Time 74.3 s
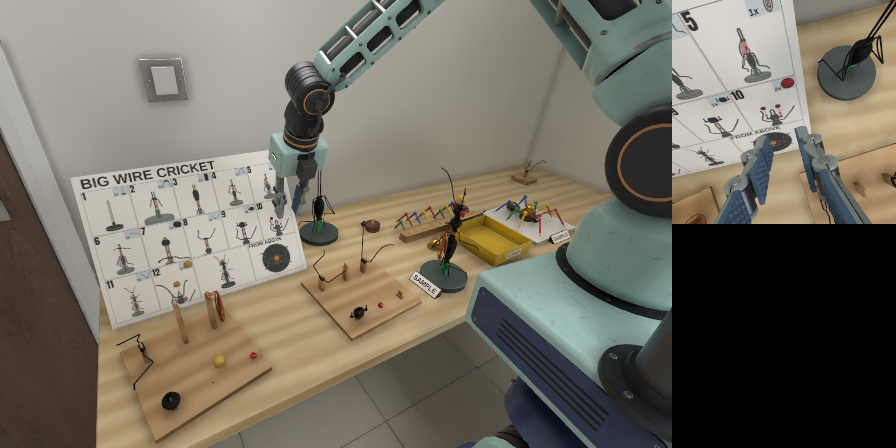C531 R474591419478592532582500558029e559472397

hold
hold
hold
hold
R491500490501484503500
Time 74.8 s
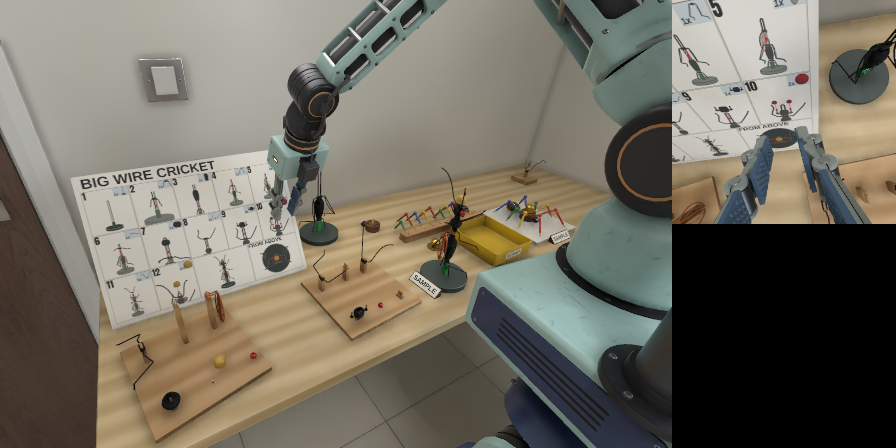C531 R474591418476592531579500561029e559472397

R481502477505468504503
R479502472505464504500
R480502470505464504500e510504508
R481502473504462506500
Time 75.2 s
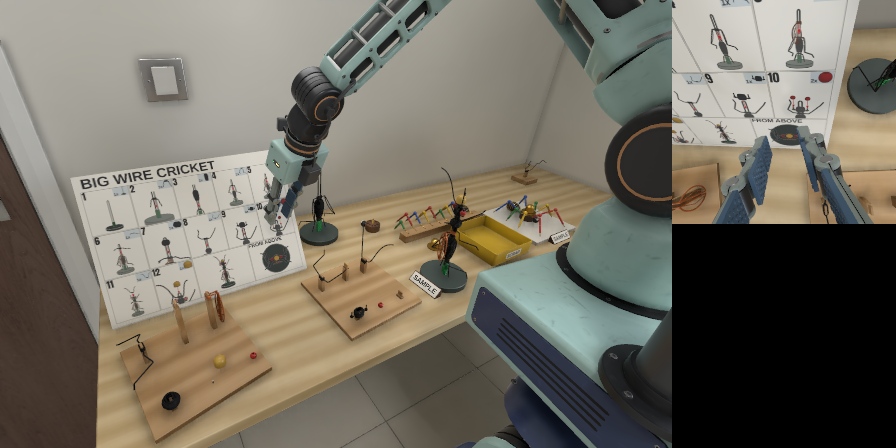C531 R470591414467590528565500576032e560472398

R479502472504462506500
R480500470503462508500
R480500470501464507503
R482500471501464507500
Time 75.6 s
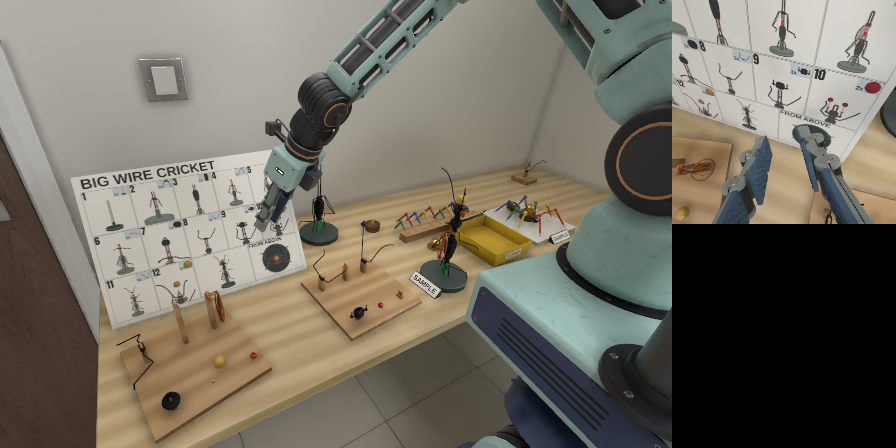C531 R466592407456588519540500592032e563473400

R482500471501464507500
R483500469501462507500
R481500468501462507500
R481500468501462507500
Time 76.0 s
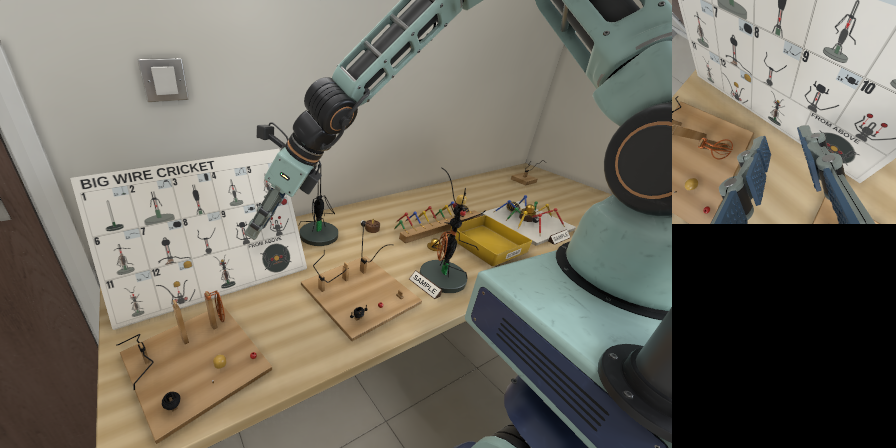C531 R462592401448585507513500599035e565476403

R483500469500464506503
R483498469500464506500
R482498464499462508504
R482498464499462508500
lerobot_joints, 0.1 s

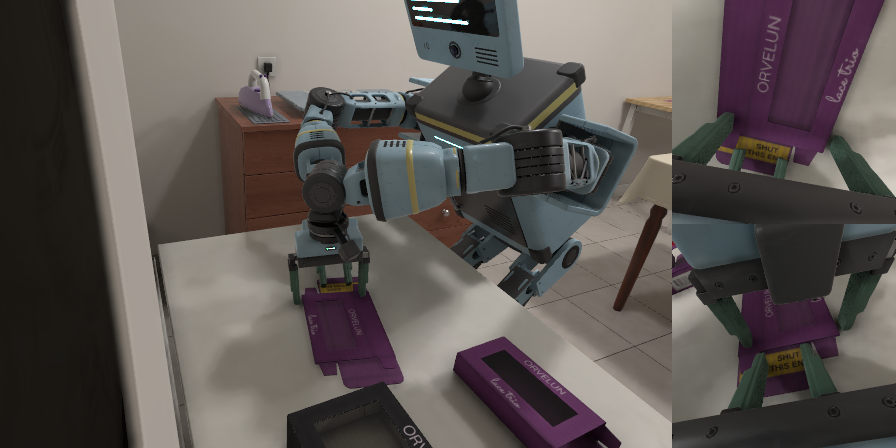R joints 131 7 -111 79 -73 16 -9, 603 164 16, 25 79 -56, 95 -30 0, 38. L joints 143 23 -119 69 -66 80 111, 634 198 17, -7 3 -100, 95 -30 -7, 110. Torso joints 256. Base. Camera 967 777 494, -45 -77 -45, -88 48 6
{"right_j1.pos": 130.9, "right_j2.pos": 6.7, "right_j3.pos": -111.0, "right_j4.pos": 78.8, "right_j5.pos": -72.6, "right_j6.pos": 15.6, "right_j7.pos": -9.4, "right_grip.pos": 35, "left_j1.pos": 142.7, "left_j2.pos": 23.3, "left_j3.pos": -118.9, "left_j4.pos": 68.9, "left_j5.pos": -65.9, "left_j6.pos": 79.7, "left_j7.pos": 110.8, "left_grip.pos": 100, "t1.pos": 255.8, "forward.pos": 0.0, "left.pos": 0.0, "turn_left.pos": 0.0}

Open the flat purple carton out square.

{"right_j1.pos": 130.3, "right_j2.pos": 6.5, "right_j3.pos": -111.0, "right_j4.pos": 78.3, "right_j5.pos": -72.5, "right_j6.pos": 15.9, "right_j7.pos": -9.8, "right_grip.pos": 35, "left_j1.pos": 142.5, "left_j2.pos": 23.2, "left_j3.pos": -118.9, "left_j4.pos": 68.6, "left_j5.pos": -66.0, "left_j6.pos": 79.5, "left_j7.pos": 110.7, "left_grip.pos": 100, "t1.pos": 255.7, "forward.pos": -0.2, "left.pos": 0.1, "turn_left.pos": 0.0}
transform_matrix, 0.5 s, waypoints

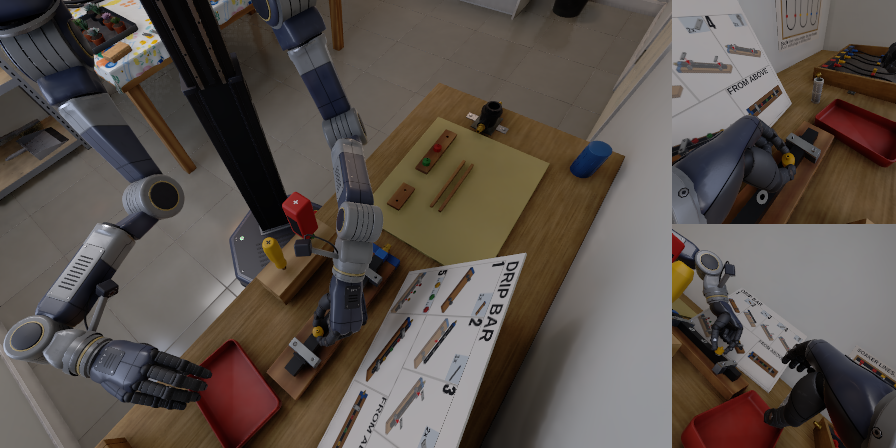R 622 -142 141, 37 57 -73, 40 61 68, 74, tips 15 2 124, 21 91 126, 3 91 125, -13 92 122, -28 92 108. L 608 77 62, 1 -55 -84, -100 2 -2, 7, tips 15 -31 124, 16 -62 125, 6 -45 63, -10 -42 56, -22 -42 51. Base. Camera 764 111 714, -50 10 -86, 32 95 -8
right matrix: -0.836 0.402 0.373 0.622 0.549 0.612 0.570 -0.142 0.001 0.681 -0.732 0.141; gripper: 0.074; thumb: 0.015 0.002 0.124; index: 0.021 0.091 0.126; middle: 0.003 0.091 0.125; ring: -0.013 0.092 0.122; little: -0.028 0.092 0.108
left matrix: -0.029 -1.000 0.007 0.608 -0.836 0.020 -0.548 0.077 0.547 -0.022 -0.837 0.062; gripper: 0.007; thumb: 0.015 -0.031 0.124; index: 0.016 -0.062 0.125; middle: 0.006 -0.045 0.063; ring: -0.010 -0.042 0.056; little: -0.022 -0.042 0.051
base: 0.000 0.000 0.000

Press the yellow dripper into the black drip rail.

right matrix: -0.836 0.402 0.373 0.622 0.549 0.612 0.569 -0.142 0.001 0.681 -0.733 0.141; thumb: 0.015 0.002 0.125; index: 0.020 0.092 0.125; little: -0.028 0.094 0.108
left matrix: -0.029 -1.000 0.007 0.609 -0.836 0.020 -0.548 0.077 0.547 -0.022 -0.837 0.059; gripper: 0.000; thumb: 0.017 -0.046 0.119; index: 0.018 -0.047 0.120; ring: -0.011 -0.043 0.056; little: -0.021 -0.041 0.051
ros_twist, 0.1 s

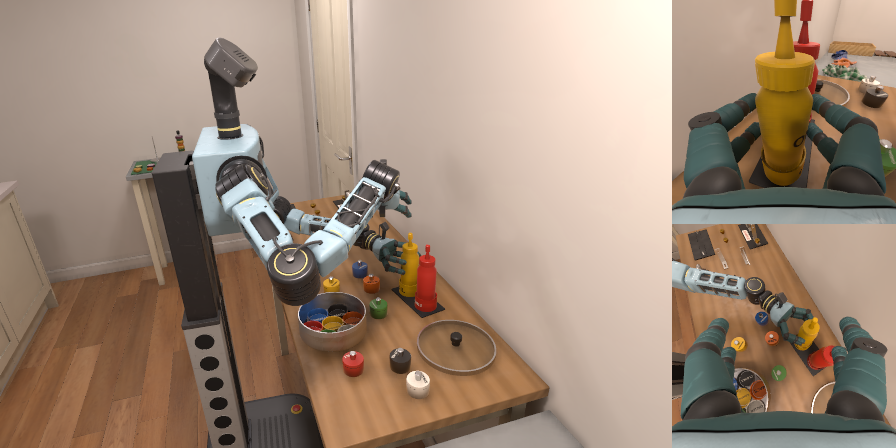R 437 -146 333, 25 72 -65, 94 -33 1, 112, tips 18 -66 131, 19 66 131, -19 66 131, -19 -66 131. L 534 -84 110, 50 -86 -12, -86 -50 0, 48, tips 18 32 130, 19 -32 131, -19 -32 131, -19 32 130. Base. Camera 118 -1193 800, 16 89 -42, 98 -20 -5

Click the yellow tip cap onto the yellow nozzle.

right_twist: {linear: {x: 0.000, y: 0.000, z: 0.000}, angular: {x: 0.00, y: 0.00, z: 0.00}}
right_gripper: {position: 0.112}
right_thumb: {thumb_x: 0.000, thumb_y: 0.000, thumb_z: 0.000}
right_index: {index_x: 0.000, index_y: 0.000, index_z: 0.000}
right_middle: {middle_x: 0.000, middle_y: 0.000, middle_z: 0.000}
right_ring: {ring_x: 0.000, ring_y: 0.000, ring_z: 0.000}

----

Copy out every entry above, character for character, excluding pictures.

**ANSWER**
Time 74.3 s
C531 R474591419478592532582500558029e559472397

hold
hold
hold
hold
R491500490501484503500
Time 74.8 s
C531 R474591418476592531579500561029e559472397

R481502477505468504503
R479502472505464504500
R480502470505464504500e510504508
R481502473504462506500
Time 75.2 s
C531 R470591414467590528565500576032e560472398

R479502472504462506500
R480500470503462508500
R480500470501464507503
R482500471501464507500
Time 75.6 s
C531 R466592407456588519540500592032e563473400

R482500471501464507500
R483500469501462507500
R481500468501462507500
R481500468501462507500
Time 76.0 s
C531 R462592401448585507513500599035e565476403

R483500469500464506503
R483498469500464506500
R482498464499462508504
R482498464499462508500
lerobot_joints, 0.1 s

R joints 131 7 -111 79 -73 16 -9, 603 164 16, 25 79 -56, 95 -30 0, 38. L joints 143 23 -119 69 -66 80 111, 634 198 17, -7 3 -100, 95 -30 -7, 110. Torso joints 256. Base. Camera 967 777 494, -45 -77 -45, -88 48 6
{"right_j1.pos": 130.9, "right_j2.pos": 6.7, "right_j3.pos": -111.0, "right_j4.pos": 78.8, "right_j5.pos": -72.6, "right_j6.pos": 15.6, "right_j7.pos": -9.4, "right_grip.pos": 35, "left_j1.pos": 142.7, "left_j2.pos": 23.3, "left_j3.pos": -118.9, "left_j4.pos": 68.9, "left_j5.pos": -65.9, "left_j6.pos": 79.7, "left_j7.pos": 110.8, "left_grip.pos": 100, "t1.pos": 255.8, "forward.pos": 0.0, "left.pos": 0.0, "turn_left.pos": 0.0}

Open the flat purple carton out square.

{"right_j1.pos": 130.3, "right_j2.pos": 6.5, "right_j3.pos": -111.0, "right_j4.pos": 78.3, "right_j5.pos": -72.5, "right_j6.pos": 15.9, "right_j7.pos": -9.8, "right_grip.pos": 35, "left_j1.pos": 142.5, "left_j2.pos": 23.2, "left_j3.pos": -118.9, "left_j4.pos": 68.6, "left_j5.pos": -66.0, "left_j6.pos": 79.5, "left_j7.pos": 110.7, "left_grip.pos": 100, "t1.pos": 255.7, "forward.pos": -0.2, "left.pos": 0.1, "turn_left.pos": 0.0}
transform_matrix, 0.5 s, waypoints

R 622 -142 141, 37 57 -73, 40 61 68, 74, tips 15 2 124, 21 91 126, 3 91 125, -13 92 122, -28 92 108. L 608 77 62, 1 -55 -84, -100 2 -2, 7, tips 15 -31 124, 16 -62 125, 6 -45 63, -10 -42 56, -22 -42 51. Base. Camera 764 111 714, -50 10 -86, 32 95 -8
right matrix: -0.836 0.402 0.373 0.622 0.549 0.612 0.570 -0.142 0.001 0.681 -0.732 0.141; gripper: 0.074; thumb: 0.015 0.002 0.124; index: 0.021 0.091 0.126; middle: 0.003 0.091 0.125; ring: -0.013 0.092 0.122; little: -0.028 0.092 0.108
left matrix: -0.029 -1.000 0.007 0.608 -0.836 0.020 -0.548 0.077 0.547 -0.022 -0.837 0.062; gripper: 0.007; thumb: 0.015 -0.031 0.124; index: 0.016 -0.062 0.125; middle: 0.006 -0.045 0.063; ring: -0.010 -0.042 0.056; little: -0.022 -0.042 0.051
base: 0.000 0.000 0.000

Press the yellow dripper into the black drip rail.

right matrix: -0.836 0.402 0.373 0.622 0.549 0.612 0.569 -0.142 0.001 0.681 -0.733 0.141; thumb: 0.015 0.002 0.125; index: 0.020 0.092 0.125; little: -0.028 0.094 0.108
left matrix: -0.029 -1.000 0.007 0.609 -0.836 0.020 -0.548 0.077 0.547 -0.022 -0.837 0.059; gripper: 0.000; thumb: 0.017 -0.046 0.119; index: 0.018 -0.047 0.120; ring: -0.011 -0.043 0.056; little: -0.021 -0.041 0.051
ros_twist, 0.1 s

R 437 -146 333, 25 72 -65, 94 -33 1, 112, tips 18 -66 131, 19 66 131, -19 66 131, -19 -66 131. L 534 -84 110, 50 -86 -12, -86 -50 0, 48, tips 18 32 130, 19 -32 131, -19 -32 131, -19 32 130. Base. Camera 118 -1193 800, 16 89 -42, 98 -20 -5

Click the yellow tip cap onto the yellow nozzle.

right_twist: {linear: {x: 0.000, y: 0.000, z: 0.000}, angular: {x: 0.00, y: 0.00, z: 0.00}}
right_gripper: {position: 0.112}
right_thumb: {thumb_x: 0.000, thumb_y: 0.000, thumb_z: 0.000}
right_index: {index_x: 0.000, index_y: 0.000, index_z: 0.000}
right_middle: {middle_x: 0.000, middle_y: 0.000, middle_z: 0.000}
right_ring: {ring_x: 0.000, ring_y: 0.000, ring_z: 0.000}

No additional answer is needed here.